Idiomatic pandas code has variable names that are meaningful words or abbreviations in English, that are related to the purpose of the variables. You can still use df as the name of your DataFrame if there is only one main DataFrame you are working with, but as soon as you are merging multiple DataFrames or taking a subset of a DataFrame, you should use meaningful names. For example, df2 would not be an idiomatic name, but movies_and_reviews could be.

We also recommend that you rename all DataFrame columns so that their meanings are more understandable, although it is fine to have acronyms. For example, "col1" would not be an idiomatic name, but "USD" could be.

Below are the definitions of each rubric level for this objective.
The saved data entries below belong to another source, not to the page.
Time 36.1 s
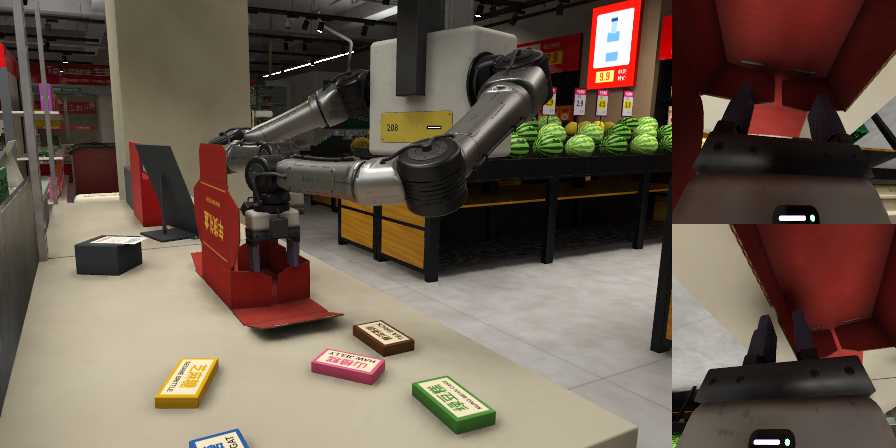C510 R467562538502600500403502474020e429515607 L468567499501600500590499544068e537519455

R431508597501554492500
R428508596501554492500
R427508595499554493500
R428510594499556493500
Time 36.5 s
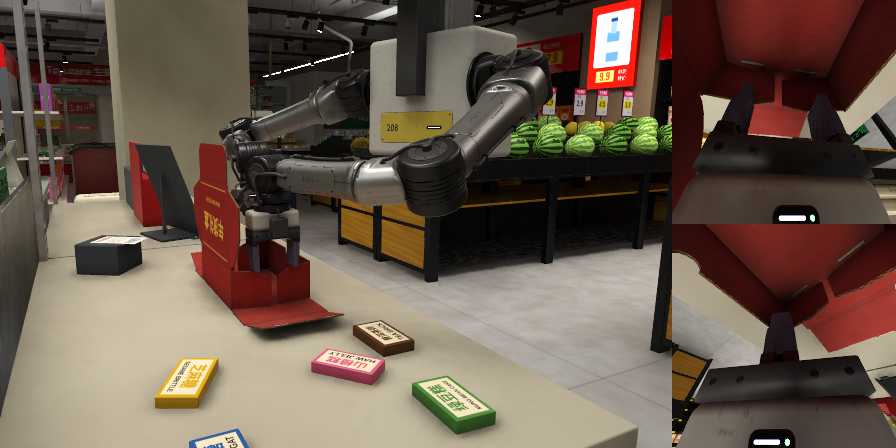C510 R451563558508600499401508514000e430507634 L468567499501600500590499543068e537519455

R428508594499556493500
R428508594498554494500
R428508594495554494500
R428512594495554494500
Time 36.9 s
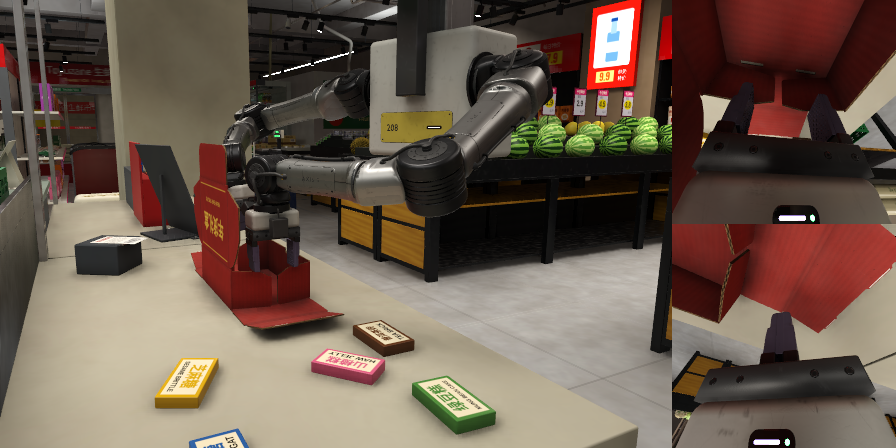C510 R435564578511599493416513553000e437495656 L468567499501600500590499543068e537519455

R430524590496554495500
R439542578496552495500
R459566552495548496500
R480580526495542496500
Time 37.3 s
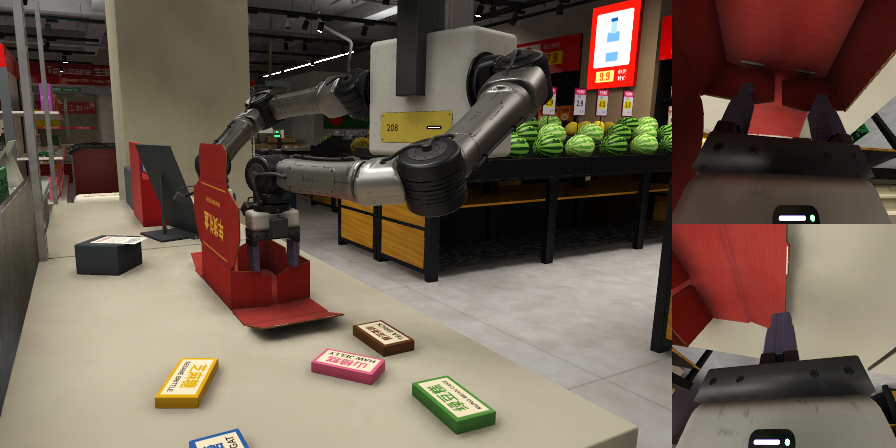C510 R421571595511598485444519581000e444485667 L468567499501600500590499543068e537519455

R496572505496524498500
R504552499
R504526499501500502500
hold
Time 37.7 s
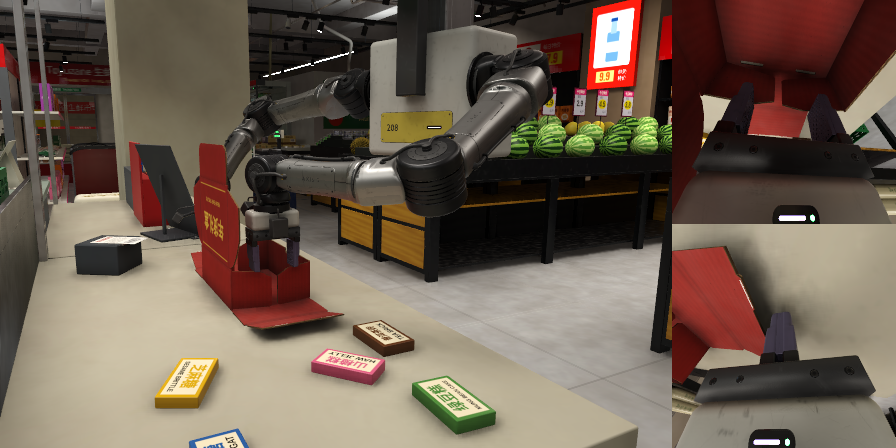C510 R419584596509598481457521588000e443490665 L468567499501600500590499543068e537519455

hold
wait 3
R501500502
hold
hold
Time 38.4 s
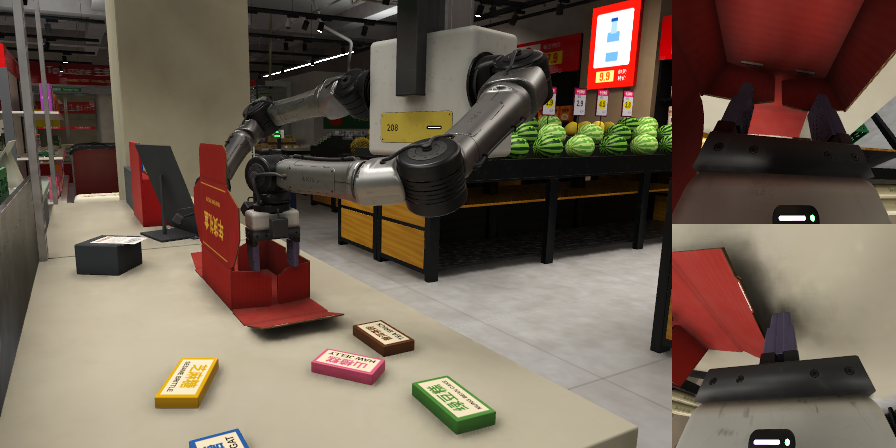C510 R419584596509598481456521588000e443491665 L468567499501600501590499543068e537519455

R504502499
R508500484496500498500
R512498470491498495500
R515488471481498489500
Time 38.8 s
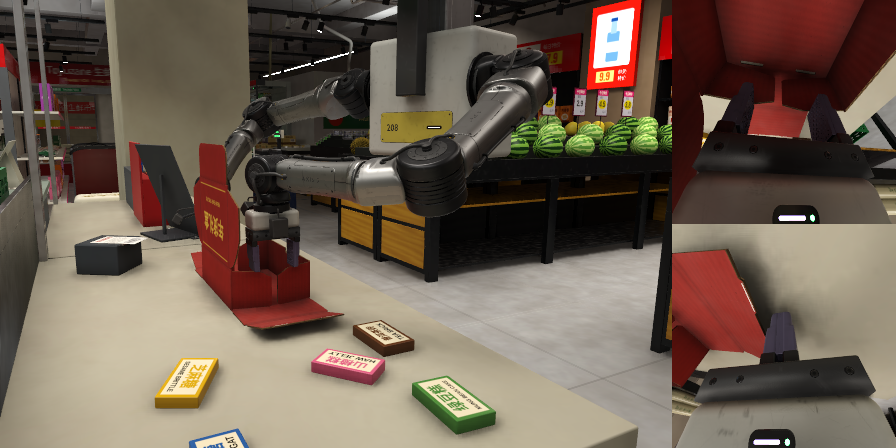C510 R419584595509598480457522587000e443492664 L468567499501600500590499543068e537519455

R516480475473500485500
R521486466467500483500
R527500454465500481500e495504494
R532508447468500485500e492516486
This information is also summarized in the rubric, which is attached to the project submission assignment.

Exceeds Objective

Uses pandas to prepare data and answer business questions in an idiomatic, performant way

Meets Objective

Successfully uses pandas to prepare data in order to answer business questions

This includes projects that occasionally use base Python when pandas methods would be more appropriate (such as using enumerate() on a DataFrame), or occasionally performs operations that do not appear to have any relevance to the business questions

Approaching Objective

Uses pandas to prepare data, but makes significant errors

Examples of significant errors include: the result presented does not actually answer the stated question, the code produces errors, the code consistently uses base Python when pandas methods would be more appropriate, or the submitted notebook contains significant quantities of code that is unrelated to the presented analysis (such as copy/pasted code from the curriculum or StackOverflow)

Does Not Meet Objective

Unable to prepare data using pandas

This includes projects that successfully answer the business questions, but do not use pandas (e.g. use only base Python, or use some other tool like R, Tableau, or Excel)

Getting Started

Use the link at the bottom of this assignment to open the project folder in IllumiDesk. This folder contains:

  • zippedData: This is a directory containing all of the compressed data files you need for the project.
    • Look in this directory to find the names of the files when you want to open them with pandas
  • exploratory.ipynb: This is the notebook where you should perform all of your data exploration.
    • It's fine for this notebook to contain broken code or hard-to-read plots; think of it as your "scratch paper".
    • We have included some starter code in this notebook, but make sure you look at all of the files in zippedData, not just the ones used in the starter code.
    • Work in this notebook until you are ready to start assembling your final report notebook.
  • final.ipynb: This is the final report notebook.
    • Once you have a finding (visualization + explanation) in exploratory.ipynb that you want to include in the final report notebook, copy those code and Markdown cells over to final.ipynb.
    • You will need to include import statements in final.ipynb for any packages that you use (pandas, SQLite, Matplotlib, etc.)
    • When you are ready to submit the notebook, make sure you restart the kernel and run all cells to make sure that everything runs in order. Then download the notebook as a PDF for submission.

Summary

This project pulls together everything that you have learned so far. Let's do it!